In this case the Java code actually looks less like the DOM recommendation than the MSXML C++ code. Version 1.2 of JAXP doesn't have anything that directly implements the DOM Level 3 recommendation "save Document" semantics. We get this functionality from Xerces by way of the XMLSerializer in the org.apache.xml.serialize package. The documentation for the XMLSerializer is found in the Other Classes section of the Xerces API Javadocs. The XMLSerializer provides both DOM and SAX approaches to serializing a document. True to the Java way of doing things, it uses an existing java.io.OutputStream or java.io.Writer to do the actual writing. So, I created a FileOutput stream for the output file. The XMLSerializer also requires that an OutputFormat class be specified. The XMLSerializer can be set up with both the OutputStream or Writer and the OutputFormat in the constructor. However, for clarity I show them being set up with separate calls. I chose to take a simple route and used the OutputFormat constructor, which specifies creation of an XML Document, with UTF-8 encoding and indentation set to true.

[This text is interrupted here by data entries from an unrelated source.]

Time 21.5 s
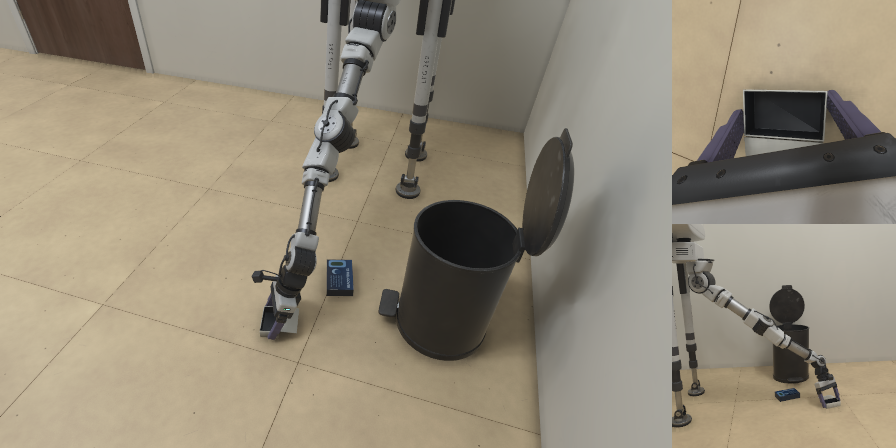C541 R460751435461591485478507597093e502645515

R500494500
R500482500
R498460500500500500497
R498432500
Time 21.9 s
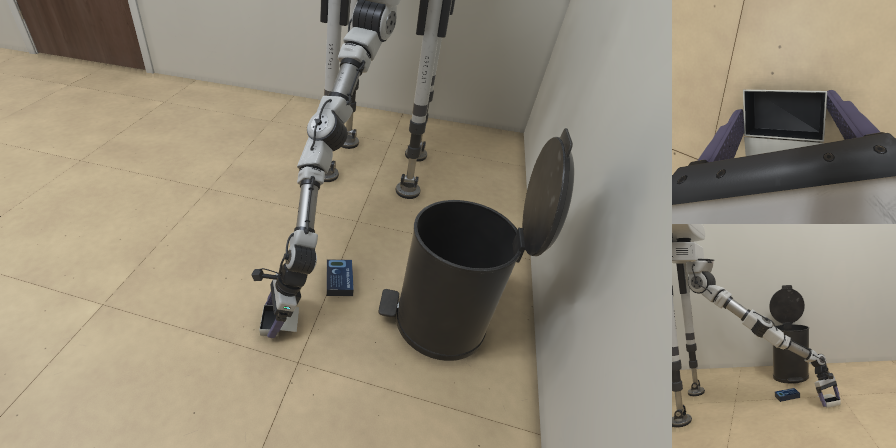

The next step before actually serializing is to set the XMLSerializer to be a DOM serializer since we have to tell the XMLSerializer whether we're using DOM or SAX. Finally, the actual save semantics are implemented by calling the XMLSerializer's serialize method, passing the DOM Document as the single parameter.

DOM Level 3 had not yet been approved when this version of Xerces was developed, which was several months before I wrote this chapter. It appeared from the documentation that these classes were still undergoing some development. So, if you are writing Java code to do DOM serialization, it would be good to get the latest version of Xerces and review the functionality of the XMLSerializer and related classes.

parse in CSVRowReader.java

The parse method is straight Java without any XML involved. It is pretty much a one-for-one implementation of the pseudocode. Review the source file if you're interested.

write in CSVRowReader.java

The write method is also a lot of Java with little new in the way of XML. The only new concepts here arise in creating the Text Node and appending it to the ColumnXX Node.

From CSVRowReader.java ”write
 //  Text Node <- Call Document's createTextNode method
//    with text from ColumnArray[ColumnNumber]
Text texText = docOutput.createTextNode(
  sbColumnArray[iColumnNumber].toString());

//  Free the memory for this column
sbColumnArray[iColumnNumber] = null;

//  Column Element <- Call Column Element's appendChild
//    to add Text Node as child
eleColumn.appendChild(texText); 

As noted above, we call the Document interface's createText method, passing the contents of the ColumnArray entry (implemented as an array of StringBuffers). Then we call the Column Element's appendChild method.